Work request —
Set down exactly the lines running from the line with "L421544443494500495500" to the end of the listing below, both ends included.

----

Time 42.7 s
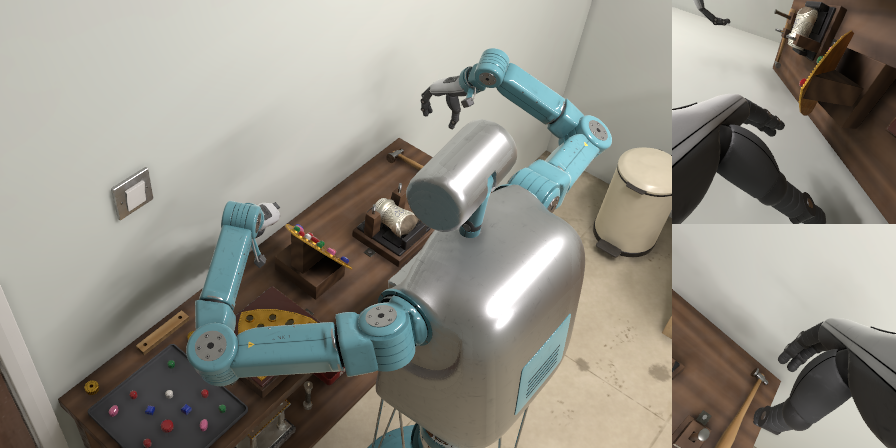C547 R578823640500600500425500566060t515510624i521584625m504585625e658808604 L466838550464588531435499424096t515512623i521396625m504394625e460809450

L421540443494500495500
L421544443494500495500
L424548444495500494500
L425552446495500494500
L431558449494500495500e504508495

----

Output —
L421544443494500495500
L424548444495500494500
L425552446495500494500
L431558449494500495500e504508495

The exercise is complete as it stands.